Profits In Hedge Fund Investing

Most people understand what a mutual fund is and think a hedge fund investment is the same thing. They are correct in that a hedge fund is a group of investors that pool their money, just like a mutual fund. Hedge funds, however, don’t have the same type of regulation that the mutual fund has. In fact, you have to have a specific amount of wealth to invest in a hedge fund and a required amount of investment savvy. A hedge fund investment is not a public offering, but often a private limited partnership with the fund manager as the general partner.

Hedge funds do things because it is a private investment, which regular mutual funds can’t do. One example is the ability to sell short. This is a risky technique especially if it’s a naked short sale. The short sale is when you sell a stock in hopes of purchasing it later at a cheaper price to fill the sale.

A naked sale is one where you sell a stock you don’t own. To comply with government regulations you must be able to borrow it from someone before you sell it. The reason that it’s so risky is that the price could skyrocket after you sell the stock. Then you must pay huge amounts to fulfill your obligations to the buyer.

When large hedge funds use the techniques, often they drive the price down artificially in the sale of the stock and minutes later, can make a quick profit with the purchase and delivery of the cheaper stock. This is one way a hedge fund investment brings higher income than the traditional mutual fund.

The original purpose of a hedge fund was to hedge against the market’s swings. The combination of different types of investments provided an equation against falling markets. The change came as hedge funds became more popular. Today, they provide not just a hedge against loss but an edge for gain.

The typical hedge fund investment contains derivatives that are high yield and debt from companies considered risks, so they have to pay more to borrow, or their loans sell at discounted rates which means the yield on the return is higher.
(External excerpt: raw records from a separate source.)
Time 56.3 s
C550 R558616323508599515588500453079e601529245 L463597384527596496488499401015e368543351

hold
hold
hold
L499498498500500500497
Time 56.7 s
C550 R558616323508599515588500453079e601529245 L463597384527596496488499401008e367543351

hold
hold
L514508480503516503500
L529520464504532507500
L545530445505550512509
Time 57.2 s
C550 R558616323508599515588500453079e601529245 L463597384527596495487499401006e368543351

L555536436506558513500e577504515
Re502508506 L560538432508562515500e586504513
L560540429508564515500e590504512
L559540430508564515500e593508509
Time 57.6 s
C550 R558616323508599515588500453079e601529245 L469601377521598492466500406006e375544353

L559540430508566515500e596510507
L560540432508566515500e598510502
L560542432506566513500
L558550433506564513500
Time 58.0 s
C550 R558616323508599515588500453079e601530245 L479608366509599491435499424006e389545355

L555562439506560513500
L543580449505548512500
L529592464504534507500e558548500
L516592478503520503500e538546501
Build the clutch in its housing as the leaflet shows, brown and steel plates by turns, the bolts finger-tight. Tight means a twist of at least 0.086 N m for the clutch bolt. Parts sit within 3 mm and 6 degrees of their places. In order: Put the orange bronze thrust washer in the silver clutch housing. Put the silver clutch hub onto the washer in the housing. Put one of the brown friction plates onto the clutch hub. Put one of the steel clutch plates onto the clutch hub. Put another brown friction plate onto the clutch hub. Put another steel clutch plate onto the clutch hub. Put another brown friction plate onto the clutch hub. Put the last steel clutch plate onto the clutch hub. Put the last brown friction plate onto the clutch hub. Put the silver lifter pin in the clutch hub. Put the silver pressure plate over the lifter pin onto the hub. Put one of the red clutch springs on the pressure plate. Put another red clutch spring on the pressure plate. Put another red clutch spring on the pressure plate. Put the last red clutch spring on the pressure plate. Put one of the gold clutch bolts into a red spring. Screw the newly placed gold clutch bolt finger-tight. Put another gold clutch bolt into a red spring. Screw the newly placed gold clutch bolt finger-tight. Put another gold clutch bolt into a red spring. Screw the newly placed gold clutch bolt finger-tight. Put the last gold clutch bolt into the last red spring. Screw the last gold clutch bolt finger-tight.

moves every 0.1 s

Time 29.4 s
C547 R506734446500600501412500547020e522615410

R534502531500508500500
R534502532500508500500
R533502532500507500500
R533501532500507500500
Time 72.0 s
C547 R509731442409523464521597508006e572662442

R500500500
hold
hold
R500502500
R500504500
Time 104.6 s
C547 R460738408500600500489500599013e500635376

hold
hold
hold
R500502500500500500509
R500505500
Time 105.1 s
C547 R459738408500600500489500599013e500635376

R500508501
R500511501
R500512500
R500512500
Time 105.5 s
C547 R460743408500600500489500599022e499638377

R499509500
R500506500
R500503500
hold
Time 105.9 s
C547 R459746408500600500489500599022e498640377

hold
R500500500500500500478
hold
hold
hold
If you use a $1,000 loan as an example, with the company loan rate at 8%, that is a decent comfortable return. Now, if that same company gets behind on the loan and the lending institution panics, they might sell it at a 50 percent reduction of the balance to the hedge fund. This in effect means that not only does the fund get 16 percent interest, but if the company actually pays the loan in full, they make a 100 percent gain on that money.

If you have plenty of money already, you may be the perfect candidate for a hedge fund investment. These types of investments are supplementary to normal investments. They attempt to defeat bear markets and bring in money while they also take advantage of the bull market and yield a higher return. There are risks in a hedge fund, ones that the average investor would never take. With the onset of a bear market, the technique of short selling is one of the best ways to hedge the bad market and take the lemon that the economy handed you and make lemonade.